All of these marketing tools satisfy the biggest requirement that I’m looking for when employing new tactics, which is affordability. Whether free, bundled into your ticketing platform, or for less than $30 per show… these tools all get the job done for not a lot down.
Name a show or campaign that you were involved in where you felt you had the most impact and why?
The things I’m most proud of are the weird ideas that we’ve come up with at Grog to fill days that no one else wanted. I think many of our best campaigns happen because we are allowed to do the crazy or creative ideas that often get lost or not approved when you’re working with a nationwide tour with its own brand and identity.
We’ve convinced 250 people to show up to help us judge “The Great Grog Bake Off” in the middle of February, partnered with local non-profits and community organizations to engage their members to get tested for HIV or take a harm-reduction class to earn free tickets to a concert, and also built up an awesome B-Movie night called Midnight Rental with a vampy hostess named Lenora where we sell “boy dinners” aka pizza rolls, popcorn, and candy to enjoy during the film. Working with local bands to build their audience through promotional platforms that they might not have utilized before is also something that I love to do.

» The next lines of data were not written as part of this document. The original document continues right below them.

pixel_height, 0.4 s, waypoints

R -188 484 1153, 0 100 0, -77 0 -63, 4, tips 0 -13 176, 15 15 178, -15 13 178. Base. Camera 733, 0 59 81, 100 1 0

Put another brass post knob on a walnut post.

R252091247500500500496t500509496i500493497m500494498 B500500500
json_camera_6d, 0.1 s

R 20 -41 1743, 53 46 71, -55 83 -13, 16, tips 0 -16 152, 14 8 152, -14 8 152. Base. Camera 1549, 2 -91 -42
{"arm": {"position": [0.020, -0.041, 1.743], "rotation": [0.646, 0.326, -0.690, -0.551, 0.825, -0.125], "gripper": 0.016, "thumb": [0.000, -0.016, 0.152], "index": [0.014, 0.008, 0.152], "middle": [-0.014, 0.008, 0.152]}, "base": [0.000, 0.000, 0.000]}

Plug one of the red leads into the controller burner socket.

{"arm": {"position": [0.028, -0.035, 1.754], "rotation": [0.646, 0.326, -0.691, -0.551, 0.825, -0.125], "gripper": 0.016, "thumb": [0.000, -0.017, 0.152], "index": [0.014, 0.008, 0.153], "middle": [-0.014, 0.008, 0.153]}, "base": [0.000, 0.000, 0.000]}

What do you wish more artists and teams would do differently that would make your job easier and help sell more tickets?
I always submit a marketing plan to artists’ management when requested, and I wish that touring agencies did the same for us so that we’re working together instead of guessing. I think this type of transparency could benefit everyone involved so that we’re not doubling down on the same types of campaigns and getting only half of the results than if we covered show-specific marketing and they utilized other platforms such as Spotify, TikTok, or YouTube to hit the areas that we’re not able to cover budget-wise.